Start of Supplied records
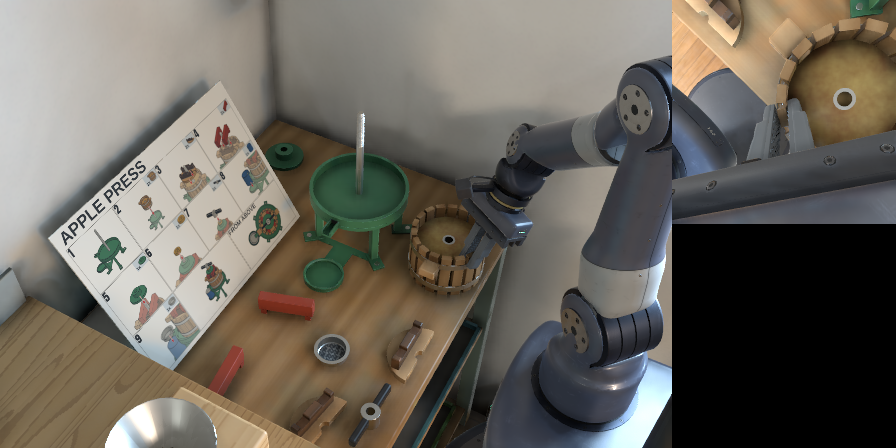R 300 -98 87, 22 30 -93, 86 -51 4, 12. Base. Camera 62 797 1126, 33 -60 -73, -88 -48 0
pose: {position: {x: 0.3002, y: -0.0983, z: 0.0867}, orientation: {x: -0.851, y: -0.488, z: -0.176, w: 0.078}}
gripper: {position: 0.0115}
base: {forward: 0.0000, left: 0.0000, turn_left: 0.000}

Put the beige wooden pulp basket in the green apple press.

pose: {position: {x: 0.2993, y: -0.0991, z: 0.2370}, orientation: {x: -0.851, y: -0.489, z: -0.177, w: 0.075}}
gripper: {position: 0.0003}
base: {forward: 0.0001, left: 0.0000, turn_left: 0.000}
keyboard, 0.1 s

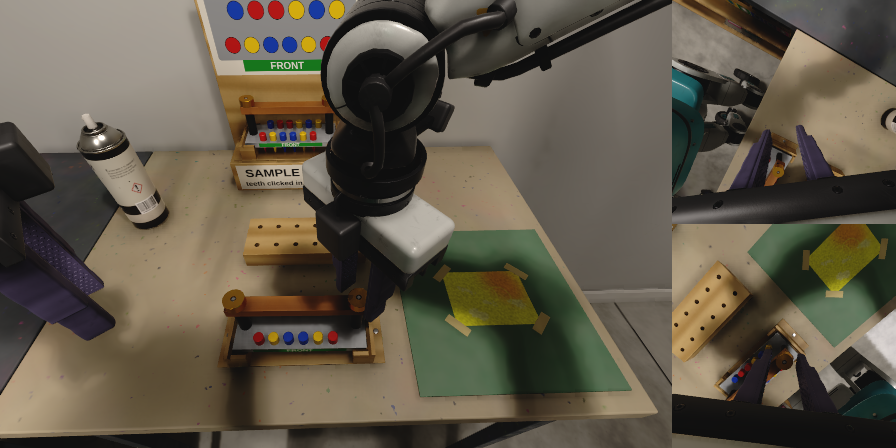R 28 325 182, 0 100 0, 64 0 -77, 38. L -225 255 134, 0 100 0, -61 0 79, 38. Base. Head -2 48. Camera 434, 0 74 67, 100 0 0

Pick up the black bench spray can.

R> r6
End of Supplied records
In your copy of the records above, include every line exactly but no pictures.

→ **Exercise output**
R 300 -98 87, 22 30 -93, 86 -51 4, 12. Base. Camera 62 797 1126, 33 -60 -73, -88 -48 0
pose: {position: {x: 0.3002, y: -0.0983, z: 0.0867}, orientation: {x: -0.851, y: -0.488, z: -0.176, w: 0.078}}
gripper: {position: 0.0115}
base: {forward: 0.0000, left: 0.0000, turn_left: 0.000}

Put the beige wooden pulp basket in the green apple press.

pose: {position: {x: 0.2993, y: -0.0991, z: 0.2370}, orientation: {x: -0.851, y: -0.489, z: -0.177, w: 0.075}}
gripper: {position: 0.0003}
base: {forward: 0.0001, left: 0.0000, turn_left: 0.000}
keyboard, 0.1 s

R 28 325 182, 0 100 0, 64 0 -77, 38. L -225 255 134, 0 100 0, -61 0 79, 38. Base. Head -2 48. Camera 434, 0 74 67, 100 0 0

Pick up the black bench spray can.

R> r6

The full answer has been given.